Our observations on the absorption of Si from solid foods are also interesting. Si occurs in the plant-based aspect of the diet and is referred to as phytolithic silica. As preliminary evidence has suggested, this phytolithic silica is not a single entity (i.e. a single Si species), but may mirror the complex situation with supplements described above (i.e. a mixture of different species). The absorption of Si from bananas was very poor, as previously reported by us(7), and so it is likely that this is a well-polymerised form of Si that cannot be efficiently hydrolysed in the gut. In contrast, Si is well absorbed from green beans, again, confirming our previous report(7), and this therefore must be in a much more labile form that is easily dissolved in the gastrointestinal tract. Thus, in epidemiological studies it will be important to dissect out which Si-containing foods behave like bananas and which like green beans, so that a weighting can be applied for bioavailability. It may well be that bananas are the exception for high-Si-containing foods because in a small study all other high-Si-containing foods behaved like green beans in providing on average about 40 % absorbable Si(7). Nonetheless, further work could confirm this.
The kinetics of Si absorption were also studied. In the main, kinetics were in keeping with total absorption such that those foods requiring hydrolysis in the gut before absorption were slow to reach peak serum Si levels (i.e. magnesium trisilicate BP, colloidal silica and ChOSA) compared with monomeric forms of Si. Interestingly, Si from MMST was very rapidly absorbed and presumably is related to the organic moiety, which may allow rapid penetration of the intestinal mucosa by the molecule. The observation that Si from green beans is rapidly absorbed is also of interest; the chemical speciation of Si in this food should be undertaken.

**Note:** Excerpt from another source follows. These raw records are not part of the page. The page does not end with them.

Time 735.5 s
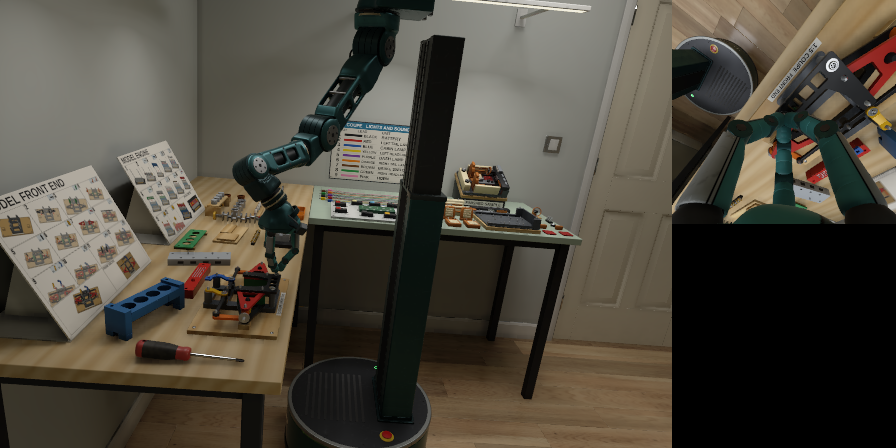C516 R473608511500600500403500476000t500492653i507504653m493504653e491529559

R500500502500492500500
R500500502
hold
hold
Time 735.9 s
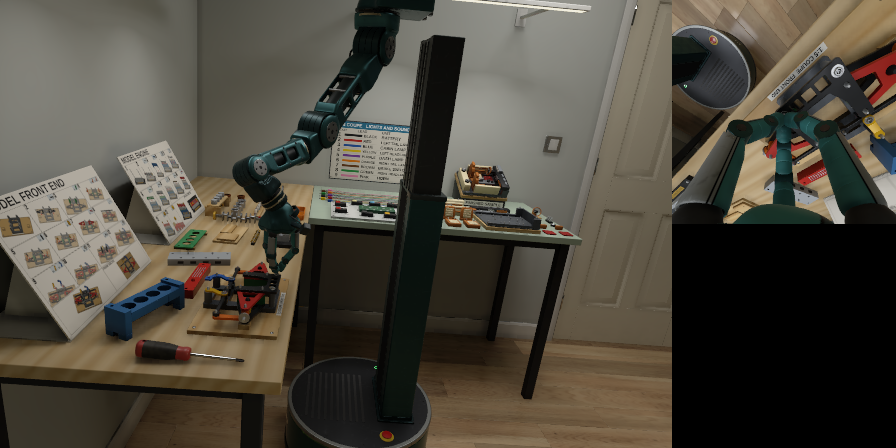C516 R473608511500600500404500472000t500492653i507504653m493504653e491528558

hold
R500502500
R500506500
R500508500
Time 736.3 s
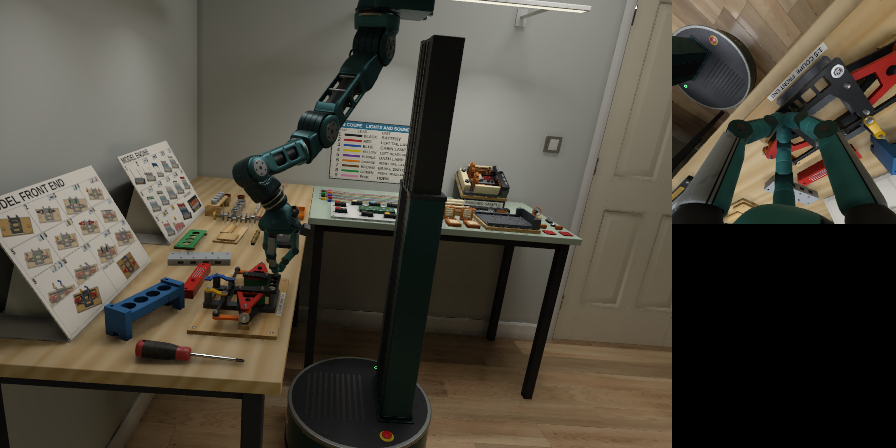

The final aspect of the work shown here is that in vitro dissolution probably provides a good guide to the relative absorption for Si in vivo. It does not provide absolute absorption, as it cannot completely model or mimic in vivo conditions. Further work should confirm this, but if this were the case, then provision of a database for dietary Si levels and how they relate to Si absorption could well be achieved by modelling in vitro data with limited supporting in vivo data.
S. S. was sponsored by a studentship from the Government of Thailand and R. J. by a Fellowship from The Frances and Augustus Newman Foundation. The Wellcome Trust funded the ICPOES facility and the charitable foundation of The Institute and Guild of Brewing provides running costs for some of the Si research programme (R. J., J. J. P. and R. P. H. T.).
J. J. P. has consulted on several Si supplements. All other authors have no conflict of interest.